La Ley de Congregaciones de 1933 tuvo una vida corta. El 2 de febrero de 1939, dos meses antes del fin de la Guerra Civil, fue derogada por el general Franco. En la motivación de la suspensión legislativa figuraba este texto: «Ante todo, partía aquella ley de una base absolutamente falsa: la coexistencia en España de pluralidad de confesiones religiosas, cuando es notorio que en nuestra patria no hay más que una, que los siglos marcaron con singular relieve, que es la religión católica, inspiradora de su genio y tradición».
Todo ese ingente patrimonio histórico, 90 años después, ha sido inscrito en el registro de la propiedad privada a nombre de la Iglesia católica a través de las polémicas inmatriculaciones episcopales. El profesor de Derecho Civil y portavoz de Recuperando, Antonio Manuel Rodríguez, sostiene que la letra y el espíritu de aquella ley gozan hoy de plena vigencia. En su opinión, la norma de 1933 y su motivación jurídica se cimentan sobre argumentos «intelectualmente elevados y técnicamente impecables», que demuestran que todos esos bienes están protegidos por su «naturaleza demanial». Y puntualiza: «No son del Estado, sino que nos pertenecen a todas y todos. Y es al Estado a quien corresponde su tutela».
Con la separación de la Iglesia y el Estado, en opinión del experto jurista, la Segunda República tuvo que resolver la «naturaleza jurídica de bienes de extraordinario valor histórico y cultural». «Y lo hace en coherencia con el mandato constitucional de 1931«, declara. Una vez que el uso de todos esos bienes «ya no es público y no pertenece a la esfera competencial del Estado», los juristas de la República consideran que forman parte del «dominio público» y corresponde a la administración su «protección patrimonial».

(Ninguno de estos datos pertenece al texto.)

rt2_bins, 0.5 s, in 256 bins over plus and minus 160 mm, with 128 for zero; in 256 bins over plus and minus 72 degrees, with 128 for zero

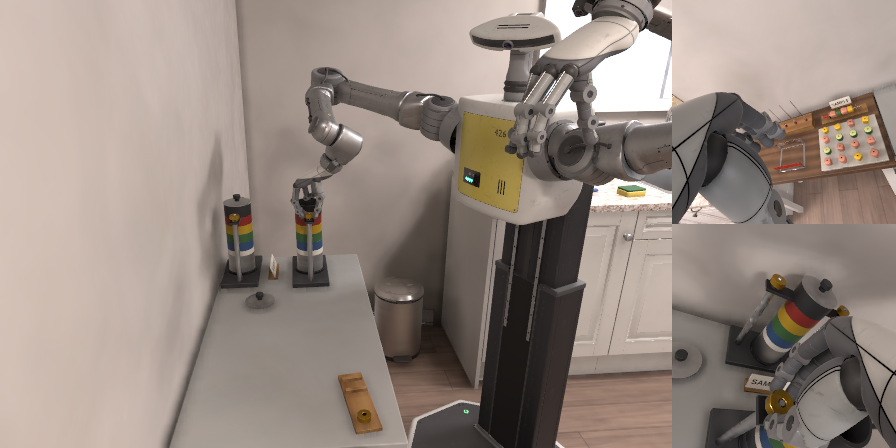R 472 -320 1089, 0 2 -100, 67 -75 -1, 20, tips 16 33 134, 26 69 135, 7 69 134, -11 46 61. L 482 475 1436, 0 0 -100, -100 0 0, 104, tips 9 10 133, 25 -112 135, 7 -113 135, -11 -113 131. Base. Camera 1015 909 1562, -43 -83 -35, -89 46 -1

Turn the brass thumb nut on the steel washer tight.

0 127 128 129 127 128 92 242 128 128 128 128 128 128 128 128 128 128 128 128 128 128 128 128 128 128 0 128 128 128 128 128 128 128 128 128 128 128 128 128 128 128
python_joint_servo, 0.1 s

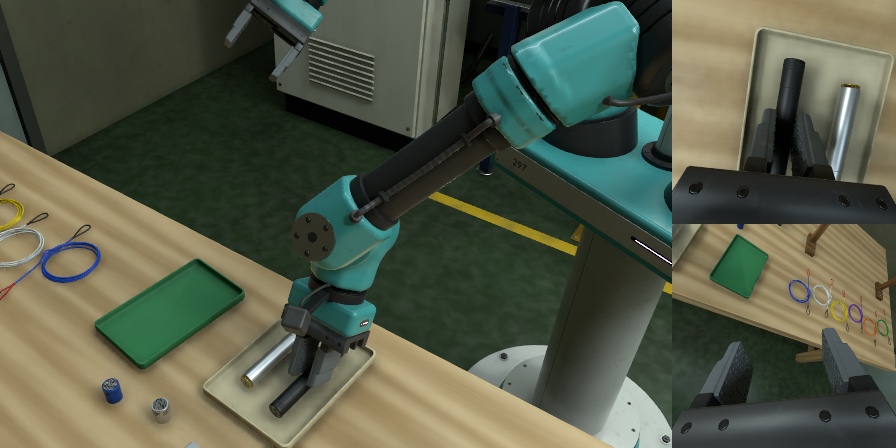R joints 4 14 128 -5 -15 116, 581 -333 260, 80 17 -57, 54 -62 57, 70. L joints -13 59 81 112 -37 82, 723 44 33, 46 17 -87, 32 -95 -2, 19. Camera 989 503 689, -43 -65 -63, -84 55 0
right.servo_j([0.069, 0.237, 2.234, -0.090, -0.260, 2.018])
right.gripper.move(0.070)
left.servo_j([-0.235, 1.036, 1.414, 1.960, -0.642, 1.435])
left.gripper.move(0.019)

Y no hay mejor fórmula de protección que sacarlos del tráfico jurídico, enfatiza el experto consultado. «Eso es lo que hizo la República. Declarar que todos estos bienes no podían ser vendidos, ni embargados, ni usucapidos». Por esa razón, el profesor de la Universidad de Córdoba asegura que la Conferencia Episcopal incurre en un «oxímoron» cuando admite haber inmatriculado miles de bienes que «no se pueden enajenar». «Si no se pueden enajenar es que son de dominio público», remacha.
¿Qué ocurre a partir de 1978? «Que se intenta resolver nuevamente la cuestión de la separación Iglesia y Estado», argumenta Antonio Manuel Rodríguez, «pero, a diferencia de la Segunda República, hay un reconocimiento expreso de la confesión católica, que viene acompañado de los acuerdos con el Vaticano». La cuestión patrimonial no se resuelve y se queda en un «limbo jurídico», que ha permitido a la Iglesia «apropiarse de miles de bienes, gracias a la ley Aznar de 1998». El profesor de Derecho Civil es tajante: «Los políticos no han estado a la altura de los responsables públicos de la Segunda República. Ni siquiera de los políticos liberales del XIX. Y han dejado un enjambre jurídico y una compleja nebulosa por el temor reverencial a resolver cuestiones relacionadas con la Iglesia, lo que ha generado el mayor expolio patrimonial conocido».